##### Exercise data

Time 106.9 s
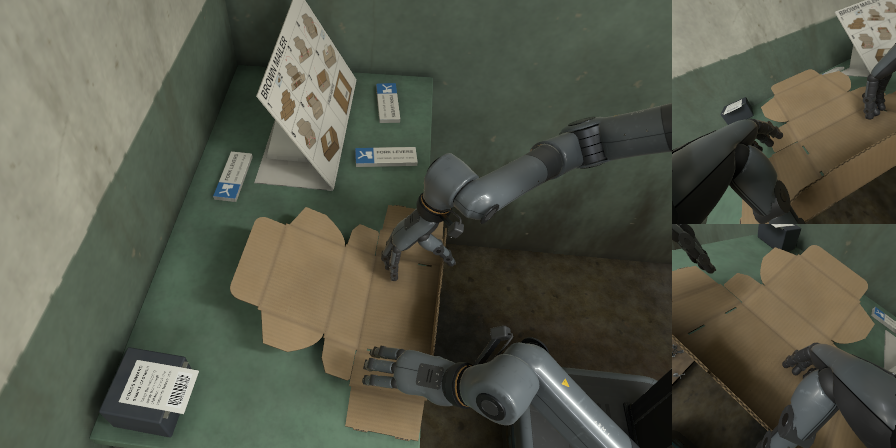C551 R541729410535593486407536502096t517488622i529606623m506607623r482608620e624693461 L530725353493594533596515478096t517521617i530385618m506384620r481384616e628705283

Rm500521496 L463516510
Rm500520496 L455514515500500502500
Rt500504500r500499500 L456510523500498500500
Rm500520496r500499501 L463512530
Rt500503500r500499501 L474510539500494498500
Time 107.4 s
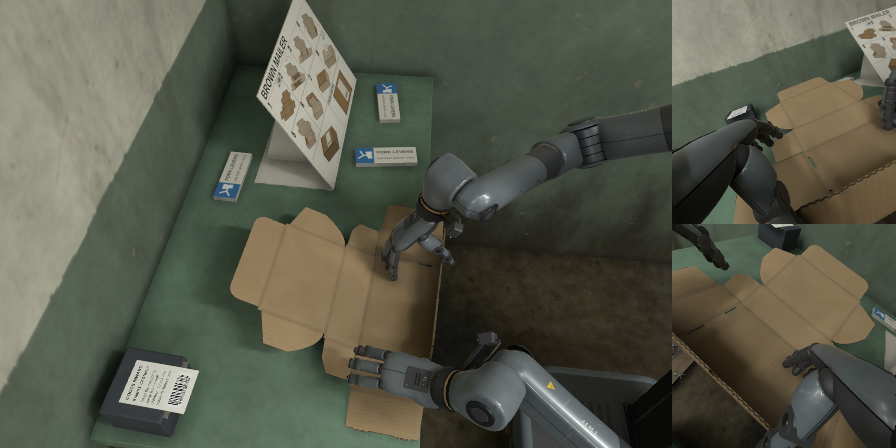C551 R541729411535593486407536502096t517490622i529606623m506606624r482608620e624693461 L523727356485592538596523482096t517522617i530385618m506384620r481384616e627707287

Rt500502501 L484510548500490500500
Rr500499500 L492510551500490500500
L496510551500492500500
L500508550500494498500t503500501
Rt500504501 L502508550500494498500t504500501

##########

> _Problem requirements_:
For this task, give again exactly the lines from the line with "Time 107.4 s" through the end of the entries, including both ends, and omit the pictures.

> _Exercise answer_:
Time 107.4 s
C551 R541729411535593486407536502096t517490622i529606623m506606624r482608620e624693461 L523727356485592538596523482096t517522617i530385618m506384620r481384616e627707287

Rt500502501 L484510548500490500500
Rr500499500 L492510551500490500500
L496510551500492500500
L500508550500494498500t503500501
Rt500504501 L502508550500494498500t504500501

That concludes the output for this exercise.